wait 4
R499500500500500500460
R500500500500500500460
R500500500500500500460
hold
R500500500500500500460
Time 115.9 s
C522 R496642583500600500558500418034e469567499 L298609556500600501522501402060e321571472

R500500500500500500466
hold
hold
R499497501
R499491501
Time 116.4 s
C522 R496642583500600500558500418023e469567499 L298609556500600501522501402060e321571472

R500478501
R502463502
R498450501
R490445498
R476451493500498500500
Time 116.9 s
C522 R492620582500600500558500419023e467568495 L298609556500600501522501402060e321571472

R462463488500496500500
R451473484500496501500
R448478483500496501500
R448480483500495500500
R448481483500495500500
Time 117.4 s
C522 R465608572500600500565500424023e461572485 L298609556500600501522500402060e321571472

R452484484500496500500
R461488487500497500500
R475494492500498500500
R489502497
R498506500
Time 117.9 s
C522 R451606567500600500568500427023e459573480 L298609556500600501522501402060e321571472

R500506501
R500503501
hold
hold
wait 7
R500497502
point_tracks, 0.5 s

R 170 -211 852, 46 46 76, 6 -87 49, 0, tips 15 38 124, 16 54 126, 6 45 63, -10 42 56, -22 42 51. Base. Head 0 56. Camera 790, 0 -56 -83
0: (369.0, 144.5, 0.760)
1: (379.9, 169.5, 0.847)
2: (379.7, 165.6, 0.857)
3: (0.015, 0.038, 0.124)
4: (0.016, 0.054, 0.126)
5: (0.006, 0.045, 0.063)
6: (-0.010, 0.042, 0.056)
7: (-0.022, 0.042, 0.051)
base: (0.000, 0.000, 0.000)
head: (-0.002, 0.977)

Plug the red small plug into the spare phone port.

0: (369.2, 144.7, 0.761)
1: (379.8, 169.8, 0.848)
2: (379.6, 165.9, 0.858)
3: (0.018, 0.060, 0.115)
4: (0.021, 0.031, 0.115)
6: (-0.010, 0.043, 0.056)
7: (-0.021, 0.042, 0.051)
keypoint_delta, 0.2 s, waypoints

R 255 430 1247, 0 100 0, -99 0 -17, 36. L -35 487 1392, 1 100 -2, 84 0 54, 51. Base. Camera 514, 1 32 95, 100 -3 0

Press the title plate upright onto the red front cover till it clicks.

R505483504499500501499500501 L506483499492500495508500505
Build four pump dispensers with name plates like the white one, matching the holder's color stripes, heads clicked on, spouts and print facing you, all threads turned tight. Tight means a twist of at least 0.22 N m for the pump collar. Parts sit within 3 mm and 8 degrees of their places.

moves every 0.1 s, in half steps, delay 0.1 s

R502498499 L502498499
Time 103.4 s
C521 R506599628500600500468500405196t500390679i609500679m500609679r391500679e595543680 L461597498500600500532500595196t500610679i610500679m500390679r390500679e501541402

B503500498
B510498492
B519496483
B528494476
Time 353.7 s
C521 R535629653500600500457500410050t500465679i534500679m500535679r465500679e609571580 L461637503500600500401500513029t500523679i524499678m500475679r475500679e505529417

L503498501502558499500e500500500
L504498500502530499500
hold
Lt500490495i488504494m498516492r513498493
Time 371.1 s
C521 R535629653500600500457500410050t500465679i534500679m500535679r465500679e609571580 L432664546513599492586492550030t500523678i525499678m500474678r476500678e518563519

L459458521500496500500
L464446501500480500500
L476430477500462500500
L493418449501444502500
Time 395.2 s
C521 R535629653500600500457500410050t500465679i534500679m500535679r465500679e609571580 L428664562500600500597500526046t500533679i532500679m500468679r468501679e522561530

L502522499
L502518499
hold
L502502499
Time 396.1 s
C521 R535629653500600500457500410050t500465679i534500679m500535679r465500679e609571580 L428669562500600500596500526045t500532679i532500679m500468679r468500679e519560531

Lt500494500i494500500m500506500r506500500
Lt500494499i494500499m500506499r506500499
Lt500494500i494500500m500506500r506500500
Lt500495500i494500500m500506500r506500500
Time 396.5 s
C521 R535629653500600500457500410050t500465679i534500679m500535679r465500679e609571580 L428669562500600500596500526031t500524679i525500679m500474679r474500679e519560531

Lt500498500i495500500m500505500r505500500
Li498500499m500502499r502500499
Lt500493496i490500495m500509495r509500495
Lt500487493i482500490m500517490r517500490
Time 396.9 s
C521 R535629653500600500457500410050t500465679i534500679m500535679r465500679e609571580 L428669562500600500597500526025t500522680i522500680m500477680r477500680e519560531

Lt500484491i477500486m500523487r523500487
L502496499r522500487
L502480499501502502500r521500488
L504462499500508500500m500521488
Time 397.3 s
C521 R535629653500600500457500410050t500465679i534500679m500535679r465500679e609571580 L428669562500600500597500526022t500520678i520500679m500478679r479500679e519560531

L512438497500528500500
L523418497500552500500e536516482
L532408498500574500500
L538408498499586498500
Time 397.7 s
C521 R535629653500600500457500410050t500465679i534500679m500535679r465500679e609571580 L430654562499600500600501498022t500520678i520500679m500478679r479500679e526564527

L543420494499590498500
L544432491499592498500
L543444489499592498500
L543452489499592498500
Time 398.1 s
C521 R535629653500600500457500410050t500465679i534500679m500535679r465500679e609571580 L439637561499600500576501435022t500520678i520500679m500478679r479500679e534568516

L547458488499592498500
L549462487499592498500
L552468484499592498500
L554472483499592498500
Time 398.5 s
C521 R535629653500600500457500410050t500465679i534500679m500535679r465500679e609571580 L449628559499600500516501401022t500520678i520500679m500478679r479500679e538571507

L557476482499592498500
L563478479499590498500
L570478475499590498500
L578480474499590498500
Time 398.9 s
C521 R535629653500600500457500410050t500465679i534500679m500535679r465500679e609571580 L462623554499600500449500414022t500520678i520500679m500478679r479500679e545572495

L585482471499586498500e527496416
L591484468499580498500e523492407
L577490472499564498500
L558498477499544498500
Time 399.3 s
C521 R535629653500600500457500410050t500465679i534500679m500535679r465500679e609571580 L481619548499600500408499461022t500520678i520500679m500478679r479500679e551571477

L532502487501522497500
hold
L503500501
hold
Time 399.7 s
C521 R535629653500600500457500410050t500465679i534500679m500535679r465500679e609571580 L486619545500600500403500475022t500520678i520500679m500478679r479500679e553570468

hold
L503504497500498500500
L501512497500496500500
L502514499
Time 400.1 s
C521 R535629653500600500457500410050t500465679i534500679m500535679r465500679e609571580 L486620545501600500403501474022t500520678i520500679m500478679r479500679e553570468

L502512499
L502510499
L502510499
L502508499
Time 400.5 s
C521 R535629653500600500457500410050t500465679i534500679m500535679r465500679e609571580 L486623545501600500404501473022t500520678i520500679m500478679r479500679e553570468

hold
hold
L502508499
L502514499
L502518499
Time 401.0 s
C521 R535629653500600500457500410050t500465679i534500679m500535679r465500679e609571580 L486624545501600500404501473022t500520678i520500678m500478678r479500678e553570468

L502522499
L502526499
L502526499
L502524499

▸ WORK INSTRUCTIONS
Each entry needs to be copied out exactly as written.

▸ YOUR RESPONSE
wait 4
R499500500500500500460
R500500500500500500460
R500500500500500500460
hold
R500500500500500500460
Time 115.9 s
C522 R496642583500600500558500418034e469567499 L298609556500600501522501402060e321571472

R500500500500500500466
hold
hold
R499497501
R499491501
Time 116.4 s
C522 R496642583500600500558500418023e469567499 L298609556500600501522501402060e321571472

R500478501
R502463502
R498450501
R490445498
R476451493500498500500
Time 116.9 s
C522 R492620582500600500558500419023e467568495 L298609556500600501522501402060e321571472

R462463488500496500500
R451473484500496501500
R448478483500496501500
R448480483500495500500
R448481483500495500500
Time 117.4 s
C522 R465608572500600500565500424023e461572485 L298609556500600501522500402060e321571472

R452484484500496500500
R461488487500497500500
R475494492500498500500
R489502497
R498506500
Time 117.9 s
C522 R451606567500600500568500427023e459573480 L298609556500600501522501402060e321571472

R500506501
R500503501
hold
hold
wait 7
R500497502
point_tracks, 0.5 s

R 170 -211 852, 46 46 76, 6 -87 49, 0, tips 15 38 124, 16 54 126, 6 45 63, -10 42 56, -22 42 51. Base. Head 0 56. Camera 790, 0 -56 -83
0: (369.0, 144.5, 0.760)
1: (379.9, 169.5, 0.847)
2: (379.7, 165.6, 0.857)
3: (0.015, 0.038, 0.124)
4: (0.016, 0.054, 0.126)
5: (0.006, 0.045, 0.063)
6: (-0.010, 0.042, 0.056)
7: (-0.022, 0.042, 0.051)
base: (0.000, 0.000, 0.000)
head: (-0.002, 0.977)

Plug the red small plug into the spare phone port.

0: (369.2, 144.7, 0.761)
1: (379.8, 169.8, 0.848)
2: (379.6, 165.9, 0.858)
3: (0.018, 0.060, 0.115)
4: (0.021, 0.031, 0.115)
6: (-0.010, 0.043, 0.056)
7: (-0.021, 0.042, 0.051)
keypoint_delta, 0.2 s, waypoints

R 255 430 1247, 0 100 0, -99 0 -17, 36. L -35 487 1392, 1 100 -2, 84 0 54, 51. Base. Camera 514, 1 32 95, 100 -3 0

Press the title plate upright onto the red front cover till it clicks.

R505483504499500501499500501 L506483499492500495508500505
Build four pump dispensers with name plates like the white one, matching the holder's color stripes, heads clicked on, spouts and print facing you, all threads turned tight. Tight means a twist of at least 0.22 N m for the pump collar. Parts sit within 3 mm and 8 degrees of their places.

moves every 0.1 s, in half steps, delay 0.1 s

R502498499 L502498499
Time 103.4 s
C521 R506599628500600500468500405196t500390679i609500679m500609679r391500679e595543680 L461597498500600500532500595196t500610679i610500679m500390679r390500679e501541402

B503500498
B510498492
B519496483
B528494476
Time 353.7 s
C521 R535629653500600500457500410050t500465679i534500679m500535679r465500679e609571580 L461637503500600500401500513029t500523679i524499678m500475679r475500679e505529417

L503498501502558499500e500500500
L504498500502530499500
hold
Lt500490495i488504494m498516492r513498493
Time 371.1 s
C521 R535629653500600500457500410050t500465679i534500679m500535679r465500679e609571580 L432664546513599492586492550030t500523678i525499678m500474678r476500678e518563519

L459458521500496500500
L464446501500480500500
L476430477500462500500
L493418449501444502500
Time 395.2 s
C521 R535629653500600500457500410050t500465679i534500679m500535679r465500679e609571580 L428664562500600500597500526046t500533679i532500679m500468679r468501679e522561530

L502522499
L502518499
hold
L502502499
Time 396.1 s
C521 R535629653500600500457500410050t500465679i534500679m500535679r465500679e609571580 L428669562500600500596500526045t500532679i532500679m500468679r468500679e519560531

Lt500494500i494500500m500506500r506500500
Lt500494499i494500499m500506499r506500499
Lt500494500i494500500m500506500r506500500
Lt500495500i494500500m500506500r506500500
Time 396.5 s
C521 R535629653500600500457500410050t500465679i534500679m500535679r465500679e609571580 L428669562500600500596500526031t500524679i525500679m500474679r474500679e519560531

Lt500498500i495500500m500505500r505500500
Li498500499m500502499r502500499
Lt500493496i490500495m500509495r509500495
Lt500487493i482500490m500517490r517500490
Time 396.9 s
C521 R535629653500600500457500410050t500465679i534500679m500535679r465500679e609571580 L428669562500600500597500526025t500522680i522500680m500477680r477500680e519560531

Lt500484491i477500486m500523487r523500487
L502496499r522500487
L502480499501502502500r521500488
L504462499500508500500m500521488
Time 397.3 s
C521 R535629653500600500457500410050t500465679i534500679m500535679r465500679e609571580 L428669562500600500597500526022t500520678i520500679m500478679r479500679e519560531

L512438497500528500500
L523418497500552500500e536516482
L532408498500574500500
L538408498499586498500
Time 397.7 s
C521 R535629653500600500457500410050t500465679i534500679m500535679r465500679e609571580 L430654562499600500600501498022t500520678i520500679m500478679r479500679e526564527

L543420494499590498500
L544432491499592498500
L543444489499592498500
L543452489499592498500
Time 398.1 s
C521 R535629653500600500457500410050t500465679i534500679m500535679r465500679e609571580 L439637561499600500576501435022t500520678i520500679m500478679r479500679e534568516

L547458488499592498500
L549462487499592498500
L552468484499592498500
L554472483499592498500
Time 398.5 s
C521 R535629653500600500457500410050t500465679i534500679m500535679r465500679e609571580 L449628559499600500516501401022t500520678i520500679m500478679r479500679e538571507

L557476482499592498500
L563478479499590498500
L570478475499590498500
L578480474499590498500
Time 398.9 s
C521 R535629653500600500457500410050t500465679i534500679m500535679r465500679e609571580 L462623554499600500449500414022t500520678i520500679m500478679r479500679e545572495

L585482471499586498500e527496416
L591484468499580498500e523492407
L577490472499564498500
L558498477499544498500
Time 399.3 s
C521 R535629653500600500457500410050t500465679i534500679m500535679r465500679e609571580 L481619548499600500408499461022t500520678i520500679m500478679r479500679e551571477

L532502487501522497500
hold
L503500501
hold
Time 399.7 s
C521 R535629653500600500457500410050t500465679i534500679m500535679r465500679e609571580 L486619545500600500403500475022t500520678i520500679m500478679r479500679e553570468

hold
L503504497500498500500
L501512497500496500500
L502514499
Time 400.1 s
C521 R535629653500600500457500410050t500465679i534500679m500535679r465500679e609571580 L486620545501600500403501474022t500520678i520500679m500478679r479500679e553570468

L502512499
L502510499
L502510499
L502508499
Time 400.5 s
C521 R535629653500600500457500410050t500465679i534500679m500535679r465500679e609571580 L486623545501600500404501473022t500520678i520500679m500478679r479500679e553570468

hold
hold
L502508499
L502514499
L502518499
Time 401.0 s
C521 R535629653500600500457500410050t500465679i534500679m500535679r465500679e609571580 L486624545501600500404501473022t500520678i520500678m500478678r479500678e553570468

L502522499
L502526499
L502526499
L502524499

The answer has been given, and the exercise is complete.